National Security v. Personal Liberty

On New Year’s Eve, President Barack Obama signed the National Defense Authorization Act (NDAA) into law. Under the law, which approves all defense spending for the 2012 fiscal year, certain provisions allow for the military detainment and torture of US citizens, indefinitely, essentially allowing for Guantanamo Bay-style prisons to be a real possibility for every American. While Obama signed the bill with reservation, the law does more to abridge civil liberties than to promote national security. This raises the question of whether civil liberties are more important than national security. The answer is simple. Yes.

Arising from the distinct rights endowed by the United States Constitution in 1789, the opposition to the suspension of personal liberties in the interest of national security has maintained its strident course throughout history. The position that the government can not and should not suspend the personal liberties delineated in the U.S. Constitution has stood steadfast from the enforcement of the Alien and Sedition Acts of 1798 to the PATRIOT Act of 2001, and the National Defense Authorization Act of 2011. While national security undoubtedly plays a vital role in securing the tranquility and prosperity of the United States, it is for the purposes of upholding the sacred and fundamental principles bequeathed by our founding fathers, and, in the hope of promising future generations the same prospect of liberty, that the United States government ought not suspend personal liberties in the interest of national security.To first understand liberty, one must understand the rights endowed to those who are within the jurisdiction of the United States federal government, as granted in the 14th amendment. The most common rights to be infringed upon in the aimless quest for national security include amendments one, which guarantees the freedom of speech, the press, religion, to petition, and to assemble; four, which protects the “right of the people to be secure in their persons, houses, papers, and effects, against unreasonable searches and seizures”; eight, which guarantees the right that “excessive bail shall not be required, nor excessive fines imposed, nor cruel and unusual punishments inflicted”; and nine, which notes that “the enumeration in the Constitution, of certain rights, shall not be construed to deny or disparage others retained by the people”. Throughout history, laws and rulings like the Alien and Sedition Acts of 1798, the suspension of Habeas Corpus by President Abraham Lincoln, Chaplinsky vs. New Hampshire, PATRIOT Act of 2001, and, most recently, President Obama’s National Defense Authorization Act, all do a small part to infringe upon the rights of a the people delineated in the Constitution. And, if one right can be taken a way, eventually, they all can.

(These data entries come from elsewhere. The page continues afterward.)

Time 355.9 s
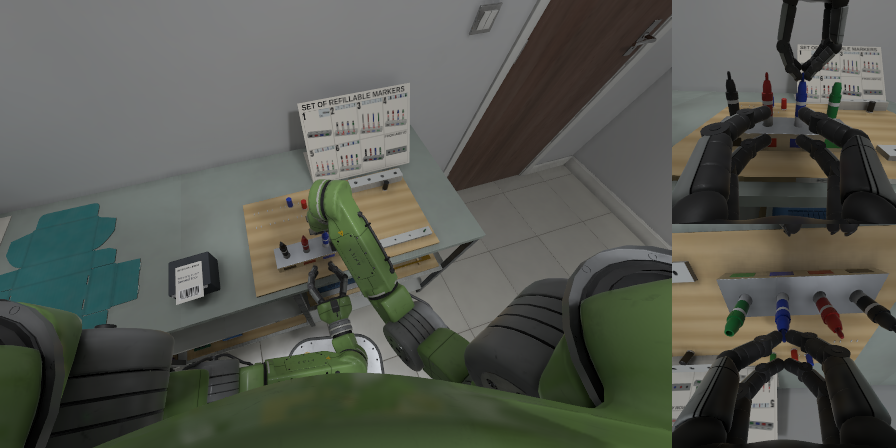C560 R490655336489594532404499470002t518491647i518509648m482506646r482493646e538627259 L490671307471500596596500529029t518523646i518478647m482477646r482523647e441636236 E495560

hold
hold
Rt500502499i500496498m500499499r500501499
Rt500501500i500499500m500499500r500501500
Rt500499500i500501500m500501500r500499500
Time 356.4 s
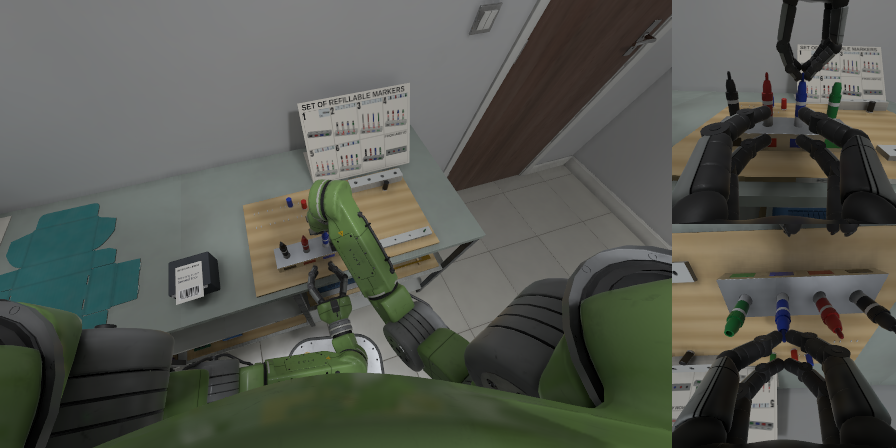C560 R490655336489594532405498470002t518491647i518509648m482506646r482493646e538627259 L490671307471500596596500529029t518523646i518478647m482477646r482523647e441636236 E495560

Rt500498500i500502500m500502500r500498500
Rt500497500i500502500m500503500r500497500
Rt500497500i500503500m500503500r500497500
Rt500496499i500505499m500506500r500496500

The social contract and a utilitarian structure of government theories of John Hobbes and Jean-Jacques Rousseau could possibly provide justified practices of suspending personal liberties in the interest of national security, but only if the United States wasn’t rule under the supreme law of the Constitution, a document which explicitly expresses the personal liberties of all persons within its jurisdiction based on the philosophy of John Locke. In Locke’s Two Treatises of Government, he outlines the earliest ideas of the inalienable rights of “life, liberty, and the pursuit of happiness” by stating, “The state of nature has a law of nature to govern it, which obliges every one: and reason, which is that law, teaches all mankind, who will but consult it, that being all equal and independent, no one ought to harm another in his life, health, liberty, or possessions.”. With the original intent of the Constitution being based around Locke’s theory that the prominent source of authority in a political society abides with the people and the sole purpose of a government is to defend the life and liberty, the practices of the United States Government should be founded in this, regardless of the theories of Hobbes and Rousseau.

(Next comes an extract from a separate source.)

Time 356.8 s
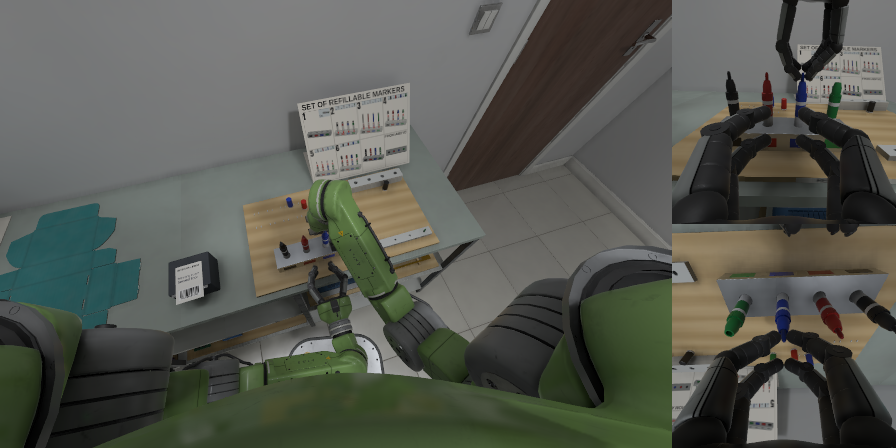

But, while the purpose of suspending personal liberties in the interest of national security may be to halt terroristic activity, the practice of doing so would provide a greater harm than the harm of perpetual terroristic activity. Though they are not mutually exclusive, the practice of suspending personal liberties for national security has proven to be detrimental to the pursuit of domestic tranquility in the quest to secure the United States’ political, economic, militaristic, and social interest.  This detriment on national security has been caused by various practices of suspending personal liberties for the false interest of national security.

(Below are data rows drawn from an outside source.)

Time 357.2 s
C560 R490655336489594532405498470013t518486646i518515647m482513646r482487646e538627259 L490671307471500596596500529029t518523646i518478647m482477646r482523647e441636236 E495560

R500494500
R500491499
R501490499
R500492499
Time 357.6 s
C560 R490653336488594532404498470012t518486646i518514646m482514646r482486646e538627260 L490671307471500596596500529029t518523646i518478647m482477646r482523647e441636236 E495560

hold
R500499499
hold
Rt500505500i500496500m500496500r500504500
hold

The history of the United States of America has cultivated a necessary discourse over the appropriateness of the suspension and/or abbreviation of personal liberties in the interest of national security. During the tumultuous times of war and during the tranquil times of peace, the dissensus has continued on. The vacillating interest of the United States and its citizens has been the cause of various practices in favor of both the strengthening of national security and the protection of personal liberties. Often times, the public outcry has proven to provide both sufficient opposition and support to the expanding powers of the United States government, and the necessitated interest of national security. But, the contradictions and consequences of suspending personal liberties are far too vast to justify the practice. With the four-year extension of The Patriot Act of 2001 by President Barack Obama on May 26, 2011, the United States has continued to move away from the practice of protecting personal liberties in the interest of national security, despite the implications of the practice of torture and racial profiling. The words of President Abraham Lincoln still hold true in this day, “American will never be destroyed from the outside. If we falter and lose our freedoms, it will be because we destroyed ourselves”.